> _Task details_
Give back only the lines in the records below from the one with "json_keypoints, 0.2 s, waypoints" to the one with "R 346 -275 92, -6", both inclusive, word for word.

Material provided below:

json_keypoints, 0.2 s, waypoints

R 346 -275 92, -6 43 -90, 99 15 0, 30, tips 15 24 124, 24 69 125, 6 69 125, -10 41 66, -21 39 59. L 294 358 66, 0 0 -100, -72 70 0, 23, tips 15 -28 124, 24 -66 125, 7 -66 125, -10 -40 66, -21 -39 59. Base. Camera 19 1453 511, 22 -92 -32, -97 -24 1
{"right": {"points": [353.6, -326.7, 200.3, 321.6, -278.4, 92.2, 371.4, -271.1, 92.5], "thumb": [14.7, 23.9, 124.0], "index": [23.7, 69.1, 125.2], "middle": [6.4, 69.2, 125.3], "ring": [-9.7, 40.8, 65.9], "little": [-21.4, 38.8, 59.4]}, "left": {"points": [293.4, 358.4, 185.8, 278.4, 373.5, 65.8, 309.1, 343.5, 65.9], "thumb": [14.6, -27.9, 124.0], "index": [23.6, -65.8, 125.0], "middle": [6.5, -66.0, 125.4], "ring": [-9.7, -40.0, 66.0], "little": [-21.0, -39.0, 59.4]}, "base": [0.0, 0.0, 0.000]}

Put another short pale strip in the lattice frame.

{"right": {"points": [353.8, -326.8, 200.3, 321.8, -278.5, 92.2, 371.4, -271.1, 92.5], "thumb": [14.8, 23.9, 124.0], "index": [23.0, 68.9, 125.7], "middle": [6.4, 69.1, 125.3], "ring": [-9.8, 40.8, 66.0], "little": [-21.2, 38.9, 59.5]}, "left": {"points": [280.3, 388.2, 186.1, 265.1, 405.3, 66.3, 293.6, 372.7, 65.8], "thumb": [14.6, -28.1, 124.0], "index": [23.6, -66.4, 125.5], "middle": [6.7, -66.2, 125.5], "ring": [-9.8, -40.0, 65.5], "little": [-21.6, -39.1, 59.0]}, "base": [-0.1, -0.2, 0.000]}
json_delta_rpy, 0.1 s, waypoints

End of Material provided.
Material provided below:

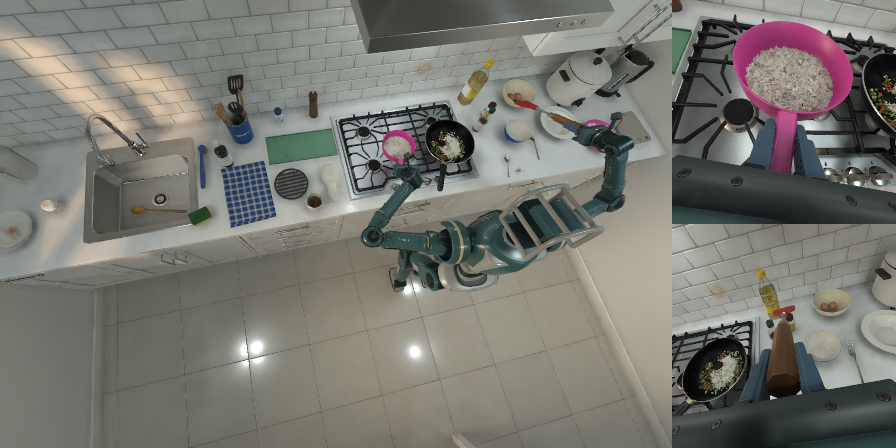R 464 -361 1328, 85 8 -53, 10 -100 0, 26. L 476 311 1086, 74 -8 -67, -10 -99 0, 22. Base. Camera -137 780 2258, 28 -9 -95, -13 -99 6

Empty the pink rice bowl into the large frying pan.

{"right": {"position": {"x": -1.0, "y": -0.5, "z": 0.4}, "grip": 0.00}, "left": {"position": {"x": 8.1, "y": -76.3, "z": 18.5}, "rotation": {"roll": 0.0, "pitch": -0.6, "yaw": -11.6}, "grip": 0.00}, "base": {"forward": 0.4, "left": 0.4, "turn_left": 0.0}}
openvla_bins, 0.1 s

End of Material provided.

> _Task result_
json_keypoints, 0.2 s, waypoints

R 346 -275 92, -6 43 -90, 99 15 0, 30, tips 15 24 124, 24 69 125, 6 69 125, -10 41 66, -21 39 59. L 294 358 66, 0 0 -100, -72 70 0, 23, tips 15 -28 124, 24 -66 125, 7 -66 125, -10 -40 66, -21 -39 59. Base. Camera 19 1453 511, 22 -92 -32, -97 -24 1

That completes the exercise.